Ethics statement

The present study was carried out with the approval of the UK Research Ethics Service (approval received on 18 September 2018 from Wales Research Ethics Committee (REC 3) reference 18/WA/0092) and UK Medicines and Healthcare products Regulatory Agency (MHRA) for Clinical Trial Authorisation (approval received on 26 June 2018). Written informed consent or assent was obtained from all participants. The trial was conducted in compliance with the principles of the Declaration of Helsinki (2013) and the principles of good clinical practice and in accordance with all applicable regulatory requirements including, but not limited to, the UK Policy Framework for Health and Social Care Research 2017 and the Medicines for Human Use (Clinical Trial) Regulations 2004, and subsequent amendments.

Participants were given up to £100 as an expression of gratitude for their commitment to the study.

Study design

The study was a phase 2, multicenter, double-blind, randomized, placebo-controlled trial of safety and efficacy of ustekinumab in preserving endogenous insulin production measured by mixed-meal-stimulated, 2-h plasma C-peptide AUC at week 52 in children and adolescents aged 12–18 years within 100 d of diagnosis of T1D61.

The trial was conducted in 16 pediatric and adult diabetes research centers in the United Kingdom: Royal London Hospital, London; Royal Alexandra Children’s Hospital, Brighton; Countess of Chester Hospital, Chester; East Lancashire Hospitals NHS Trust, Burnley; Evelina London Children’s Hospital, London; Royal Devon and Exeter Hospital, Exeter; St James’ Hospital, Leeds; Leicester Royal Infirmary, Leicester; Norfolk and Norwich University Hospitals, Norwich; St George’s University NHS Trust, London; University College London, London; University Hospital of Wales, Cardiff; Noah’s Ark Children’s Hospital, Cardiff; Swansea Bay University Health Board, Swansea; Ninewells Hospital, Dundee; and Royal Aberdeen Children’s Hospital, Aberdeen.

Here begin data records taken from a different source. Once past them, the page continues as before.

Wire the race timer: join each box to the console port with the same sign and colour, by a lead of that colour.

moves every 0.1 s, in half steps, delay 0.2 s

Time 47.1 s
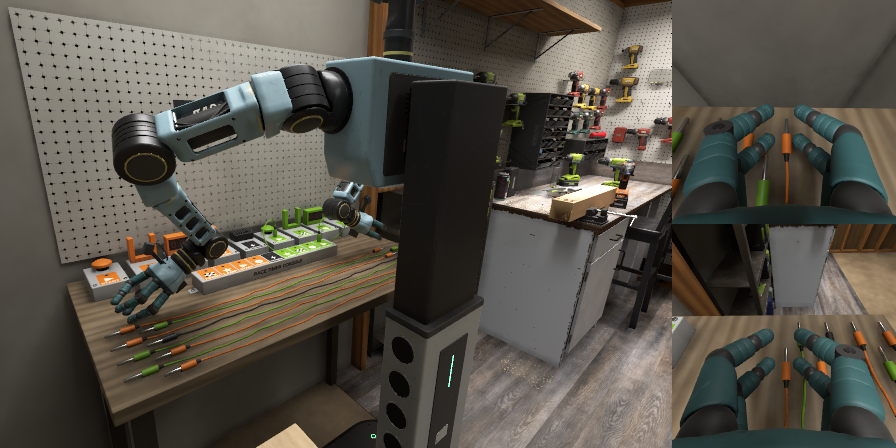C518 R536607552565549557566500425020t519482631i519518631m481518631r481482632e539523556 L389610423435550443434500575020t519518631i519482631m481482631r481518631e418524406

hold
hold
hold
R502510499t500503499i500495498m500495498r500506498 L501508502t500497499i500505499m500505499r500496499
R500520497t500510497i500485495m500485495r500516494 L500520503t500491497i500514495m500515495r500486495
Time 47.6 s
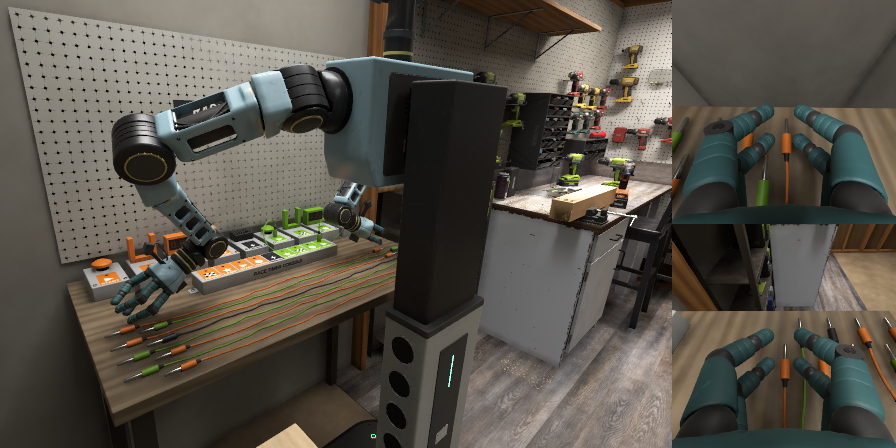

The investigational medicinal product (IMP) was ustekinumab, a fully human immunoglobulin (Ig)G1κ monoclonal antibody supplied by the marketing authorization holder Janssen-Cilag (EU/1/08/494/002). It was supplied as sterile, single-use, 2-ml glass vials containing 0.5 ml of solution with 45 mg of ustekinumab for injection. Saline in the form of sodium chloride 0.9% w:v solution for injection was used as placebo. Participants were given ustekinumab/placebo (2:1) subcutaneously at weeks 0, 4, 12, 20, 28, 36 and 44, with the dose depending on their body weight (2 mg per kg body weight if the participant was ≤40 kg and 90 mg if >40 kg), and were followed for 12 months after the first dose.

The main inclusion criteria were as follows: 12–18 years of age; clinical diagnosis of immune-mediated T1D as defined by the American Diabetes Association (ADA); started on insulin within 1 month of diagnosis; an interval of ≤100 days between the confirmed diagnosis (defined as date of first insulin dose) and the first planned dose of the IMP; written and witnessed informed consent/assent to participate; evidence of residual functioning β-cells (peak serum C-peptide level >0.2 nmol l−1 in MMTT); positive of at least one islet autoantibody (glutamic acid decarboxylase (GADA), insulinoma-associated antigen 2A (IA-2A) and zinc transporter protein 8 (ZnT8)); and body weight <100 kg.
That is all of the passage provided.